APEX survey of interstellar HCl

³⁵Cl/³⁷Cl isotopic ratios in dense cores and outflows

¹ European Southern Observatory, Karl-Schwarzschild-Straße 2, 85748 Garching bei München, Germany
² Max-Planck-Institut für Radioastronomie, Auf dem Hügel 69, 53121 Bonn, Germany
³ I. Physikalisches Institut, Universität zu Köln, Zülpicher Str. 77, 50937 Köln, Germany

^★ Corresponding author.

Received: 8 August 2025
Accepted: 25 November 2025

Abstract

Context. Despite being only the nineteenth most abundant element in the interstellar medium, chlorine’s reactivity and volatility give rise to a unique interstellar chemistry, favouring the formation of several chlorine-bearing hydrides. Further, the ³⁵Cl/³⁷Cl ratio – shaped in supernovae and evolved stars – probes nucleosynthesis across the Galaxy. Yet, studies of Cl-bearing molecules have remained limited to a few sight lines due to observational challenges.
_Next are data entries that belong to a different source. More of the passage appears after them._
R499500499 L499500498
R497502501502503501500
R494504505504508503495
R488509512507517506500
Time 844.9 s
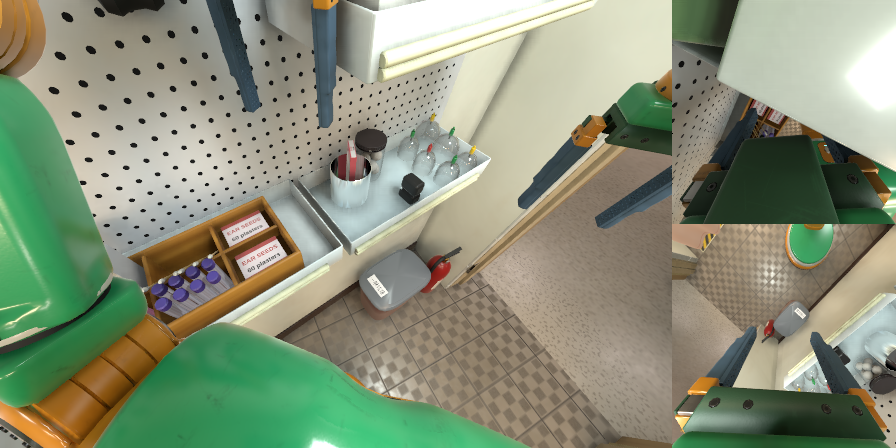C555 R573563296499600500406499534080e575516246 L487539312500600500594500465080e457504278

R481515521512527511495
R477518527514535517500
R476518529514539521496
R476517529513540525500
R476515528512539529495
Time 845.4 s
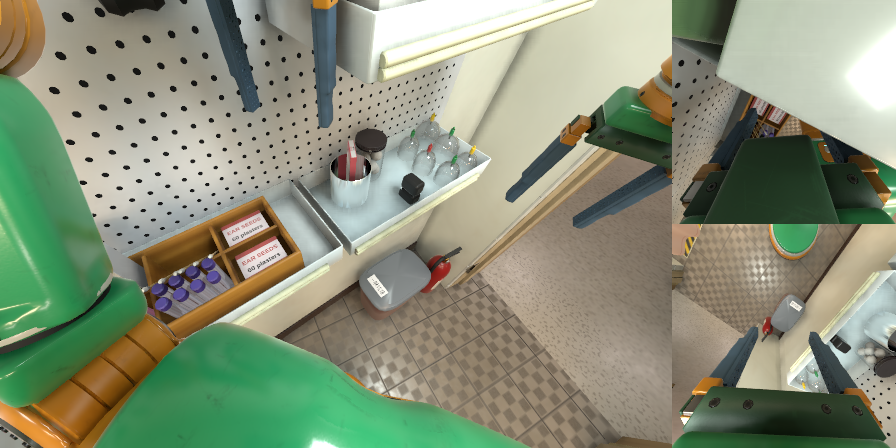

Aims. We systematically investigated the Galactic distribution of HCl and the [H³⁵Cl]/[H³⁷Cl] ratio in high-mass star-forming regions. As a probe of a region’s nucleosynthesis history, this ratio may constrain predictions of Galactic chemical evolution models.

Methods. We surveyed the ground-state J = 1–0 transitions of H³⁵Cl and H³⁷Cl near 625 GHz towards 28 sources with the SEPIA660 receiver on the APEX 12 m sub-millimetre telescope. This survey more than doubles the number of sources with HCl detections and reveals HCl emission arising from both the background core and associated outflows. The spectra were modelled with XCLASS to derive column densities, isotopic ratios, and the kinematics of both the core and the outflow components.

Results. H³⁵Cl was detected in all sources, H³⁷Cl in all but two, with spectral line profiles ranging from those with only emission to complex emission–absorption mixtures. Column densities span from 2.3–22.8 × 10¹³ cm⁻² for H³⁵Cl and 0.6–12.5 × 10¹³ cm⁻² for H³⁷Cl, resulting in isotopic ratios between 1.6 and 3.5 in emission-only sources.

Conclusions. The derived [H³⁵Cl]/[H³⁷Cl] aligns with Galactic chemical evolution models and shows no trend with Galactocentric radius. However, local variations may reflect recent nucleosynthesis. Overall, the results suggest that most Galactic chlorine was synthesised during epochs of lower average metallicity in the Galaxy. Notably, we detect H³⁵Cl emission arising from outflows – particularly explosive ones – hinting at its presence in a broader range of environments. The present single-dish observations cannot reveal the origin of HCl in outflows, necessitating interferometric follow-up observations.